I'm not entirely sure what the difference between wrong notation and wrong "underlying mathematics" is, so I'm going to present a few different examples, and hopefully this clarifies the question. (Perhaps one of these examples provides an answer to the OP; maybe the one about set collection?)

I. Incorrect transfer of notation

The notion of prime factorization was studied by the early Pythagoreans and Euclid in his Elements. Over time, a notation/terminology for this behavior was built up. So if someone wrote “Let $a=p_1p_2 \dotsm p_k$ be the prime factorization of $a$.” then it was clear what was meant. This factorization was unique, up to order, and up to unit multiples, and couldn't be extended further.

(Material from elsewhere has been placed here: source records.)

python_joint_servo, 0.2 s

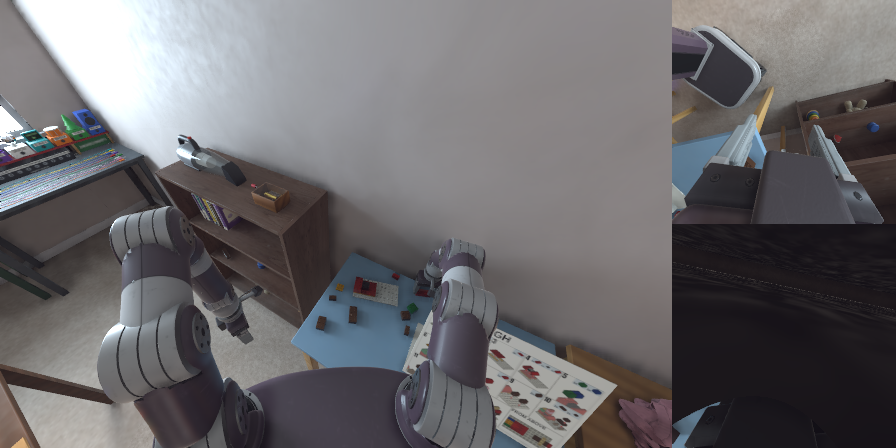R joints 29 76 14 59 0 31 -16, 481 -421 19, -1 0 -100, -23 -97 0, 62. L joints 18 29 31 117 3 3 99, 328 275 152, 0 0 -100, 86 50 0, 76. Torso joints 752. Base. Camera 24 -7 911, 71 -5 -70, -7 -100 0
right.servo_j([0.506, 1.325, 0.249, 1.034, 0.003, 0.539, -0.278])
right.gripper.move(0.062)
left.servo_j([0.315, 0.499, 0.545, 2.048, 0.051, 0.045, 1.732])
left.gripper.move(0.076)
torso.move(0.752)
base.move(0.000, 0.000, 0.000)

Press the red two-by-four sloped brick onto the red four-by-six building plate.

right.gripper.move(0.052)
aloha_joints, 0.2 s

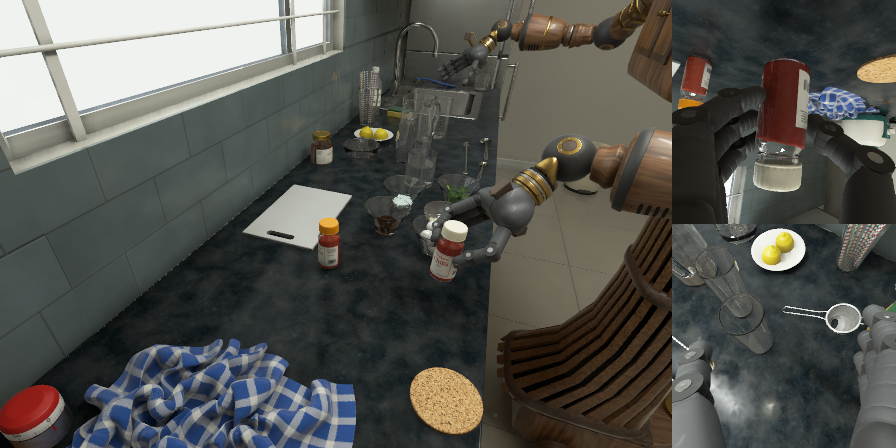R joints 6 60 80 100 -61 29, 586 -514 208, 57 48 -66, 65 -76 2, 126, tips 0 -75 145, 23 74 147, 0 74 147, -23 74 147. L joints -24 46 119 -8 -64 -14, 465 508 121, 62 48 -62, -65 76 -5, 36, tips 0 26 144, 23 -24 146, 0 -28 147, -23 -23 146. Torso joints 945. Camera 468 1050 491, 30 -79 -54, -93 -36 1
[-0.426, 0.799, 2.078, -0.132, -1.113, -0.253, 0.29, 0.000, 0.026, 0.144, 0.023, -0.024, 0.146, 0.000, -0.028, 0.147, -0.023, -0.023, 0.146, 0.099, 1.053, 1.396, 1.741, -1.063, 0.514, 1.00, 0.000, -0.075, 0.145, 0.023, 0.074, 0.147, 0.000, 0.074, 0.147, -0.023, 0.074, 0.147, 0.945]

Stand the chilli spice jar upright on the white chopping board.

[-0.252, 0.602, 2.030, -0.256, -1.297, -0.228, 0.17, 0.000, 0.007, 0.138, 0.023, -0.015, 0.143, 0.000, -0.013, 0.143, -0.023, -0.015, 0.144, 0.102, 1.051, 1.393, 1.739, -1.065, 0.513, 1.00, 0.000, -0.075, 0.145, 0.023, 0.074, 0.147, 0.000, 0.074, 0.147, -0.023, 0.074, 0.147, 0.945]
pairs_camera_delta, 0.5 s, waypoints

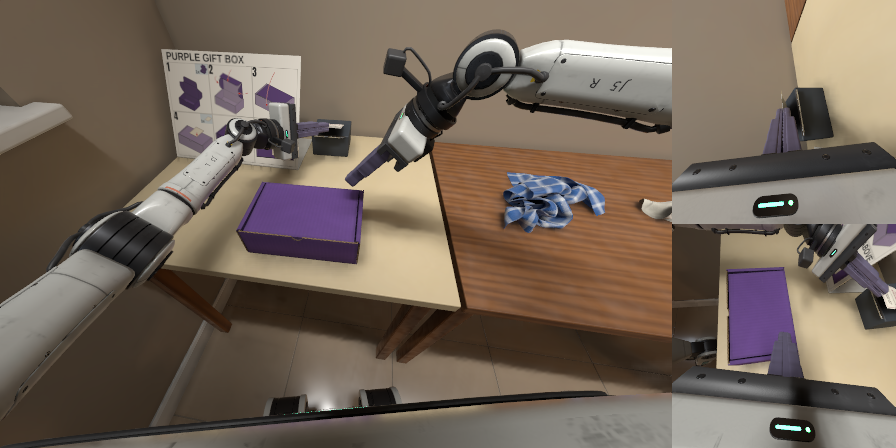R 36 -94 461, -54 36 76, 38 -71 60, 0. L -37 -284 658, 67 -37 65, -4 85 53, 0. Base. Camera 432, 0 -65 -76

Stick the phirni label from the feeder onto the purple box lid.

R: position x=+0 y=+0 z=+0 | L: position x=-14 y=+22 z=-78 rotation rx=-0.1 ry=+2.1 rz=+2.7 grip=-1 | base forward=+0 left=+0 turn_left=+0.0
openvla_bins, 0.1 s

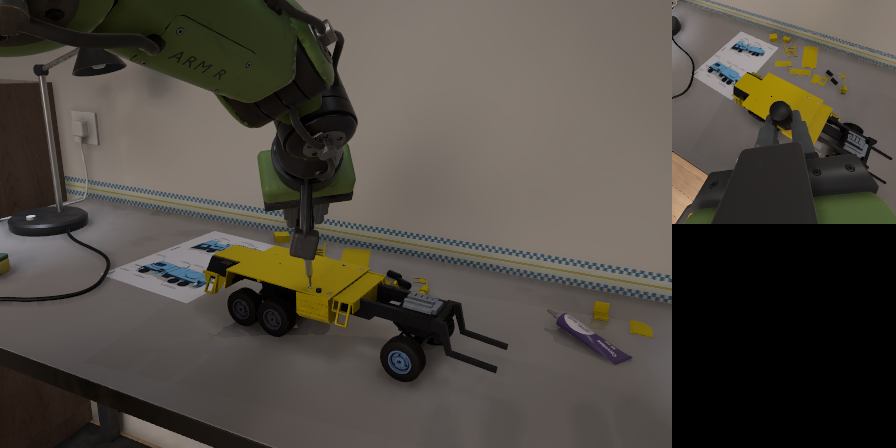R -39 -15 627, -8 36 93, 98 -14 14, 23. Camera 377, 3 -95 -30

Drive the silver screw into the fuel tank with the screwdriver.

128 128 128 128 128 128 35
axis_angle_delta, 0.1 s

When more general rings of integers began to be studied, the notation of prime factorization was transferred to this new setting. In that context, an incorrect proof of Fermat's Last Theorem was given. Why was it incorrect? Because the notation only applies to UFDs.

This specific incorrect use of notation has had ripple effects in the field of abstract algebra, and has led many algebraists to be very careful when assuming behaviors under different assumptions. We don't want to repeat that fundamental mistake.

In modern mathematics we see the effect being that many statements have many very precise hypotheses.

Other examples of "incorrect transfer" abound. As a noncommutative ring theorist, I see this all the time, when looking at transfers from the commutative setting.

II. Imprecise reference to modeled objects

Nowadays we take the notation "Let $f$ be a function" for granted. But it actually took a while for mathematicians to formalize exactly what a function is (and for that formalization to be almost universally accepted). A function could have been all sorts of different things, including Dirac's delta "function".

I also view Joel's answer, of ZFC-P, to be of the "imprecise reference" type. The original understanding of that notation was not precise enough to ground it in a specific theory.

III. Inconsistent notation

Some notation refers to nonexistent objects. For instance, in set theory Kunen's inconsistency theorem tells us (among other things) that there is no nontrivial elementary embedding $j\colon V\to V$. The notation $j$ I just introduced refers to no actual object.

This is a feature of mathematics, not a bug. It is common in many branches of mathematics to introduce notations for things that later turn out to not exist at all. There is nothing being modeled by the notation, and yet the notation is a useful nonsense!

One of the famous examples of an inconsistent notation, that was initially believed by prominent mathematicians to be consistent, was that of arbitrary collection. As Russell and others noticed, the collection $\{x\, :\, x\notin x\}$ of all sets that aren't members of themselves seems innocuous enough, but it is self-contradictory.

IV. Misleading or overused notation

One of the easiest traps to fall into, regarding notation, is when that notation itself is misleading.

For instance, mathematicians often overuse the equals sign "=", having it mean different things in different contexts. Occasionally, it is even used for a non-symmetric relation symbol, such as in $x=O(x)$, even though the symbol "=" itself is visually symmetric. We are trained to treat symmetrically written relation symbols as implicitly symmetric.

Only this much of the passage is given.